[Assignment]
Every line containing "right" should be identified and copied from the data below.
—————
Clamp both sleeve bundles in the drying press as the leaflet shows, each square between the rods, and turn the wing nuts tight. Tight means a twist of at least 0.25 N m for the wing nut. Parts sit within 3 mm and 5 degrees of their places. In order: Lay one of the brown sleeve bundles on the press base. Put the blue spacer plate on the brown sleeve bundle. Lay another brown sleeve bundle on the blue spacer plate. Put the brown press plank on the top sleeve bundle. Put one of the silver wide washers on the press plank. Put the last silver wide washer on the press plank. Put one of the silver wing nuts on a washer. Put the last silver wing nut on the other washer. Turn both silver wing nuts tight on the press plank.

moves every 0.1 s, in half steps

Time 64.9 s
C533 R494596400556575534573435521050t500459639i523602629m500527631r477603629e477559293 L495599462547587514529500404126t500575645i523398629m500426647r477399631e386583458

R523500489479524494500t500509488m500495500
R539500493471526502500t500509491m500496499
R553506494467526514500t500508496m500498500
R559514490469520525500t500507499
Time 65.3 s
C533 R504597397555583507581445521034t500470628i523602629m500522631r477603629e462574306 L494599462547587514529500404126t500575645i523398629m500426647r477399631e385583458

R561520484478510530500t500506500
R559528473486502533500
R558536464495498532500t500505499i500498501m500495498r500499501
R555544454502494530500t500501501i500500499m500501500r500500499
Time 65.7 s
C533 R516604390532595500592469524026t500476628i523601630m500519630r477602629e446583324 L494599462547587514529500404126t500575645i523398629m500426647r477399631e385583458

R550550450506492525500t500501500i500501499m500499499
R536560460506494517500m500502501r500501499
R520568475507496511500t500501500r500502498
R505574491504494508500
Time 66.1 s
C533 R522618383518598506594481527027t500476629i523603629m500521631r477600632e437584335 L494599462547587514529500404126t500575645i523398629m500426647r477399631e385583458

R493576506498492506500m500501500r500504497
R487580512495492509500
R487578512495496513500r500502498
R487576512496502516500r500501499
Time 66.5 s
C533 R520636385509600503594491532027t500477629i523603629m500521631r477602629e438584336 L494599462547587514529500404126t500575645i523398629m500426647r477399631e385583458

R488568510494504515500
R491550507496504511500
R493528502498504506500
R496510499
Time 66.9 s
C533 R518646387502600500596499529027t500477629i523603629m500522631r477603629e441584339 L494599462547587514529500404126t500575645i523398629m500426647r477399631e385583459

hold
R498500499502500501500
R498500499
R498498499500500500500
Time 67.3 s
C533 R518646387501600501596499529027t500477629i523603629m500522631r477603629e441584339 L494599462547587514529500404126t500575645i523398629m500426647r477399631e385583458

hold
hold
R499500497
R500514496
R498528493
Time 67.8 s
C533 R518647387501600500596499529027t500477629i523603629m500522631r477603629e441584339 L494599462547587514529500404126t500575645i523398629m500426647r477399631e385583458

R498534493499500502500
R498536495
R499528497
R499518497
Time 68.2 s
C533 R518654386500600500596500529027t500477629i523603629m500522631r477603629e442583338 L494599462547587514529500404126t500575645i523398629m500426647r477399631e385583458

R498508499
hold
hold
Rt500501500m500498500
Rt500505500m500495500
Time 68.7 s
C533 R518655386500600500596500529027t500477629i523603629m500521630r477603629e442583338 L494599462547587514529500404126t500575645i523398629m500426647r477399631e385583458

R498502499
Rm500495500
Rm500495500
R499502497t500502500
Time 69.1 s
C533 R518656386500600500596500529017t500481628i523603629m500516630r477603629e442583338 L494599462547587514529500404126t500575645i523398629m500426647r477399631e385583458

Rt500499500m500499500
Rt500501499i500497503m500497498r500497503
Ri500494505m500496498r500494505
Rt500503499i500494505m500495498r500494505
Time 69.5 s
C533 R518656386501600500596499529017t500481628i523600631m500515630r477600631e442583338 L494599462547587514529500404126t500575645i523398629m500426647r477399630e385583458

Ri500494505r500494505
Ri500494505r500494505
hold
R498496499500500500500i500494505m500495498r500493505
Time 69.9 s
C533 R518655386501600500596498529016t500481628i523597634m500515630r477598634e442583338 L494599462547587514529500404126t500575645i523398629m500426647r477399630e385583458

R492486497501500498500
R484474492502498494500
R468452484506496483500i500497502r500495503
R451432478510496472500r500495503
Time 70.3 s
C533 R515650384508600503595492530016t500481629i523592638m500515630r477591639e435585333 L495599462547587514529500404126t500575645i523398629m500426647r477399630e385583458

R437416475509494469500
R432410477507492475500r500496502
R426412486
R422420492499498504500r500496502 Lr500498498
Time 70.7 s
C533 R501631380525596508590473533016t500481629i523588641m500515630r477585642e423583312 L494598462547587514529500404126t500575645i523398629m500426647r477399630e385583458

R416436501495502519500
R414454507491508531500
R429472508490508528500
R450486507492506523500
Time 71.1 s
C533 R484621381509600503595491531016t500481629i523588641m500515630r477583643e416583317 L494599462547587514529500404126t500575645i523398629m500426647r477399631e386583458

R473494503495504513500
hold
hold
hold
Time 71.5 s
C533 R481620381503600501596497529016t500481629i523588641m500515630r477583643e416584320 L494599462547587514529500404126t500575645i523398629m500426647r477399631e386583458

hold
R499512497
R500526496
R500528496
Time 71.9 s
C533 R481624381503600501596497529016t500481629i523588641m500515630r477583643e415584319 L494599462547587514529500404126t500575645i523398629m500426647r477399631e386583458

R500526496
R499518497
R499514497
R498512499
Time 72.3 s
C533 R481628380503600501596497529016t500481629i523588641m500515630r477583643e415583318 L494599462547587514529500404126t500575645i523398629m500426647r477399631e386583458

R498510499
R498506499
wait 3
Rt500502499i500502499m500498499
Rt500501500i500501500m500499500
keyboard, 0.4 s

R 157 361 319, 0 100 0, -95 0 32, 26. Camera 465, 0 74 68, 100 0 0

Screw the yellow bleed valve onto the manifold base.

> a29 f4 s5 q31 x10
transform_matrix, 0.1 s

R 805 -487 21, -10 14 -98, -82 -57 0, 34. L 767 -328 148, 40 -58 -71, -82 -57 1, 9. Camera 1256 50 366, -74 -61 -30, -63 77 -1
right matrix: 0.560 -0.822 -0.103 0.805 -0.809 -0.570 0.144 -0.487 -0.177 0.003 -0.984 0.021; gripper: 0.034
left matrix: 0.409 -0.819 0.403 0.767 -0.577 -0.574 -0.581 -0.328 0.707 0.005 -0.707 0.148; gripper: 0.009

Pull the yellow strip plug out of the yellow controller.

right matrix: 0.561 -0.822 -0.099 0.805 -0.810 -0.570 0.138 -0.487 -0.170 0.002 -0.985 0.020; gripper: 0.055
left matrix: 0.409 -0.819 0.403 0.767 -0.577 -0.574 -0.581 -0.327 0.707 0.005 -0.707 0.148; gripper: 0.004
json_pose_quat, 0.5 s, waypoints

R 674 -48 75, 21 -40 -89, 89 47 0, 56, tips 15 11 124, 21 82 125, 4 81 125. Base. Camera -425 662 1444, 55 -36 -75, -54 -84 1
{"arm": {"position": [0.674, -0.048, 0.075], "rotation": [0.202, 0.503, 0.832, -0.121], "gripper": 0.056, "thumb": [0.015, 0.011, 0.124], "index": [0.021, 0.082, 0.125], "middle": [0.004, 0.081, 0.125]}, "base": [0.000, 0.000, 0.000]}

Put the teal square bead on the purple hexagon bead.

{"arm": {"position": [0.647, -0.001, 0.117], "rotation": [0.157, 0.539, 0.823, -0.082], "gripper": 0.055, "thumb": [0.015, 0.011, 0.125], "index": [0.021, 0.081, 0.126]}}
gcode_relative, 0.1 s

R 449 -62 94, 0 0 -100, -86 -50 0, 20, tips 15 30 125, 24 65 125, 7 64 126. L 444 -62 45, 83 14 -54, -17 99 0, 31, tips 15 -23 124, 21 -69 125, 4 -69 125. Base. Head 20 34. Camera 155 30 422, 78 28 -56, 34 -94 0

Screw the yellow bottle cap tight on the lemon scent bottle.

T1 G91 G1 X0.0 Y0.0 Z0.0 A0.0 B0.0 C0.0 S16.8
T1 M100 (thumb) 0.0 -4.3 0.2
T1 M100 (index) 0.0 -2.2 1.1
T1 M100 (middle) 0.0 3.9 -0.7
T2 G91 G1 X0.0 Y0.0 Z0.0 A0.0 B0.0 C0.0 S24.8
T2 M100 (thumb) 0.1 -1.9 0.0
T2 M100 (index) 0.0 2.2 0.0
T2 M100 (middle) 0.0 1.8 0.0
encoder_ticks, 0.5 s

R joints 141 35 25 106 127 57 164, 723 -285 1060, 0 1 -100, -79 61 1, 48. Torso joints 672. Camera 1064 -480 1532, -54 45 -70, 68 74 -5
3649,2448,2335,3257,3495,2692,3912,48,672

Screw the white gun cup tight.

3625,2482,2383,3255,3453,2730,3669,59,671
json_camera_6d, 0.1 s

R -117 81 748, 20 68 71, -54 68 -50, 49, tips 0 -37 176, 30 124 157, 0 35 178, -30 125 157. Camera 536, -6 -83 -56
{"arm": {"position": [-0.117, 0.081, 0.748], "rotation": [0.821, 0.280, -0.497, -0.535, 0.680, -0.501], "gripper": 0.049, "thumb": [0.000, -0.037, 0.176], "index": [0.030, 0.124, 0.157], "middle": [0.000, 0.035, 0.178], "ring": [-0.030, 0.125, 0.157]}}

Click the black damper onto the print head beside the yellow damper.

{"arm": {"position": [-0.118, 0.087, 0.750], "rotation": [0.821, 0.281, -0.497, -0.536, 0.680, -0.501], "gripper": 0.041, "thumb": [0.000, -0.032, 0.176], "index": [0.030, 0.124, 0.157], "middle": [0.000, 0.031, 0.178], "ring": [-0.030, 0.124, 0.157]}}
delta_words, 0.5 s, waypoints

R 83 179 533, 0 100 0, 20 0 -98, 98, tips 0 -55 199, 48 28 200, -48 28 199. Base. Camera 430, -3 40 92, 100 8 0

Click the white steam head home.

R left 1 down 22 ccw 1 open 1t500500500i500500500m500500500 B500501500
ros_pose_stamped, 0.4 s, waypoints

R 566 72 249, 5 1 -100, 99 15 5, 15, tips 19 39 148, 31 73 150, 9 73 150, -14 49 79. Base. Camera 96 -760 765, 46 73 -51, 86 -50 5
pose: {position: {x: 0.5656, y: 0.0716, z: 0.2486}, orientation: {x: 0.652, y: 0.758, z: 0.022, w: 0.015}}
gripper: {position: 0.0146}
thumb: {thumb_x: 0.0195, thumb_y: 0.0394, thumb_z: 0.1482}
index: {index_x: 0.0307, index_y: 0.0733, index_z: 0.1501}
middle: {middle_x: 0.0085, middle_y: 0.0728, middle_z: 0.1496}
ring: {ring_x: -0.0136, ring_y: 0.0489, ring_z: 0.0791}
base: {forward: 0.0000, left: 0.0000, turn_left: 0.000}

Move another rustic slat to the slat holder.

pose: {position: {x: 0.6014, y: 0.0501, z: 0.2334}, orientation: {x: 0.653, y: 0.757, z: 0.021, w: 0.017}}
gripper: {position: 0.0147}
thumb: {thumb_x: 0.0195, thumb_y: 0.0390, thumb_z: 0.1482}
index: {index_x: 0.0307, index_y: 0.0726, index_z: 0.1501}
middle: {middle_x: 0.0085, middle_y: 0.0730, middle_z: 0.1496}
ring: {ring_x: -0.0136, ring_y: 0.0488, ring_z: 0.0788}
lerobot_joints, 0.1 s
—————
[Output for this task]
right matrix: 0.560 -0.822 -0.103 0.805 -0.809 -0.570 0.144 -0.487 -0.177 0.003 -0.984 0.021; gripper: 0.034
right matrix: 0.561 -0.822 -0.099 0.805 -0.810 -0.570 0.138 -0.487 -0.170 0.002 -0.985 0.020; gripper: 0.055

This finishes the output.